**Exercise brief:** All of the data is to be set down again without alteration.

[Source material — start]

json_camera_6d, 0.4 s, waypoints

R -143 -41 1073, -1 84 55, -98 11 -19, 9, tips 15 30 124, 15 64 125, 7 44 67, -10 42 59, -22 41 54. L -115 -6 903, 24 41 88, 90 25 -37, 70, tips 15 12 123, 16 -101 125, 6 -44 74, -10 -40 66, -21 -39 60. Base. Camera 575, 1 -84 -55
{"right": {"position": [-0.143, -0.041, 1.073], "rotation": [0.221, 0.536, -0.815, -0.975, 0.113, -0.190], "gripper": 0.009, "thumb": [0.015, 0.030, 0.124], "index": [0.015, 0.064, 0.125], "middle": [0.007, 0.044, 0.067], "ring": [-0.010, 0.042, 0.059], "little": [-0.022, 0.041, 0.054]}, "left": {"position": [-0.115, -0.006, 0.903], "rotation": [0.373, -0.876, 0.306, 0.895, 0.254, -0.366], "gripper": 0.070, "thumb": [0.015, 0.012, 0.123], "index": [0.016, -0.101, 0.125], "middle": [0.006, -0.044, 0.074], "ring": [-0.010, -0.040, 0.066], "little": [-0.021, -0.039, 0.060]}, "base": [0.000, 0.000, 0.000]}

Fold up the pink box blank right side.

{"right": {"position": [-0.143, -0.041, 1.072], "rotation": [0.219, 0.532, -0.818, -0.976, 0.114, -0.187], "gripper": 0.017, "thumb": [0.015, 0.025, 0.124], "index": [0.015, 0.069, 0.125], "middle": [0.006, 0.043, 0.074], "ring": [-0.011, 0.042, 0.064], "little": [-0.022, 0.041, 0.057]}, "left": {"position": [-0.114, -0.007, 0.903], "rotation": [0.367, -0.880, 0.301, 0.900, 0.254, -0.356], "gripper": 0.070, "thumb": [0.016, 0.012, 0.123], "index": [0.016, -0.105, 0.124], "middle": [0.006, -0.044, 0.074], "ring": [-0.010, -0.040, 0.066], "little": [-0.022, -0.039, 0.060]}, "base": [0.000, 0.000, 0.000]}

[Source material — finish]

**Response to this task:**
json_camera_6d, 0.4 s, waypoints

R -143 -41 1073, -1 84 55, -98 11 -19, 9, tips 15 30 124, 15 64 125, 7 44 67, -10 42 59, -22 41 54. L -115 -6 903, 24 41 88, 90 25 -37, 70, tips 15 12 123, 16 -101 125, 6 -44 74, -10 -40 66, -21 -39 60. Base. Camera 575, 1 -84 -55
{"right": {"position": [-0.143, -0.041, 1.073], "rotation": [0.221, 0.536, -0.815, -0.975, 0.113, -0.190], "gripper": 0.009, "thumb": [0.015, 0.030, 0.124], "index": [0.015, 0.064, 0.125], "middle": [0.007, 0.044, 0.067], "ring": [-0.010, 0.042, 0.059], "little": [-0.022, 0.041, 0.054]}, "left": {"position": [-0.115, -0.006, 0.903], "rotation": [0.373, -0.876, 0.306, 0.895, 0.254, -0.366], "gripper": 0.070, "thumb": [0.015, 0.012, 0.123], "index": [0.016, -0.101, 0.125], "middle": [0.006, -0.044, 0.074], "ring": [-0.010, -0.040, 0.066], "little": [-0.021, -0.039, 0.060]}, "base": [0.000, 0.000, 0.000]}

Fold up the pink box blank right side.

{"right": {"position": [-0.143, -0.041, 1.072], "rotation": [0.219, 0.532, -0.818, -0.976, 0.114, -0.187], "gripper": 0.017, "thumb": [0.015, 0.025, 0.124], "index": [0.015, 0.069, 0.125], "middle": [0.006, 0.043, 0.074], "ring": [-0.011, 0.042, 0.064], "little": [-0.022, 0.041, 0.057]}, "left": {"position": [-0.114, -0.007, 0.903], "rotation": [0.367, -0.880, 0.301, 0.900, 0.254, -0.356], "gripper": 0.070, "thumb": [0.016, 0.012, 0.123], "index": [0.016, -0.105, 0.124], "middle": [0.006, -0.044, 0.074], "ring": [-0.010, -0.040, 0.066], "little": [-0.022, -0.039, 0.060]}, "base": [0.000, 0.000, 0.000]}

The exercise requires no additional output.